Quand pourrons-nous retrouver une "vie normale" ? C'est la question que tout le monde se pose actuellement, alors que la Belgique comme plusieurs autres pays européens sont plongés dans un second confinement. Restaurants, bars, coiffeurs... ont dû fermer leurs portes, fin octobre, pour une durée indéterminée. Et si certains voyaient dans l'arrivée du vaccin une porte de sortie de cette crise qui se prolonge, le président du Conseil scientifique français, Jean-François Delfraissy, a quelque peu douché leurs espoirs. " L'arrivée du vaccin n'aura pas d'impact sur le premier trimestre 2021 et très peu sur le deuxième", a-t-il estimé dans une interview au Parisien. Ce début d'année ne sera pas différent de 2020."

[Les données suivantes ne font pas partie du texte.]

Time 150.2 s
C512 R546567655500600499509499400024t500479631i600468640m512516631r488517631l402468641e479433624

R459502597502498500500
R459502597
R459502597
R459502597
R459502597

Appelant les Français à faire un "dernier effort", l'immunologue a jugé qu'il ne sera pas possible avant un certain temps de retrouver une série de comportements, considérés autrefois comme normaux. "Il faut rester extrêmement prudents encore 3 à 6 mois", a-t-il ajouté, insistant sur le risque "non-négligeable" de troisième vague en janvier. 

Fêter Noël, mais pas Nouvel an

Malgré tout, Jean-François Delfraissy voit de la lumière au bout du tunnel, espérant que les premiers effets de la vaccination puissent être observés dès l'été 2021. Mais, en attendant, il a mis en garde contre des fêtes de fin d'année qui pourraient être dévastatrices. C'est pourquoi il a recommandé aux Français de fêter Noël avec parcimonie, suggérant de couper la famille en deux et de dresser un buffet apéritif. Il a également jugé qu'il était plus raisonnable de ne pas célébrer la Nouvelle année, pour minimiser les risques de propagation du virus dans différentes bulles.

Enfin, il est revenu sur la note controversée émise par le Conseil scientifique à l'égard des précautions à prendre avant Noël. Comme l'a expliqué le Premier ministre Jean Castex, il a été suggéré par les experts que les enfants n'aillent pas à l'école jeudi et vendredi, pour limiter les risques de contamination à Noël. Un avis qui a suscité la polémique outre-Quiévrain, que ce soit dans les familles ou dans le corps enseignant. "Cette note n'est pas une consigne mais un accompagnement des Français qui n’en peuvent plus des contraintes et qui ont envie, comme vous et moi, de fêter Noël sans voir repartir l’épidémie, a conclu M. Delfraissy. Il n’y a aucun changement de doctrine, cela ne préfigure en rien une fermeture des classes à la rentrée."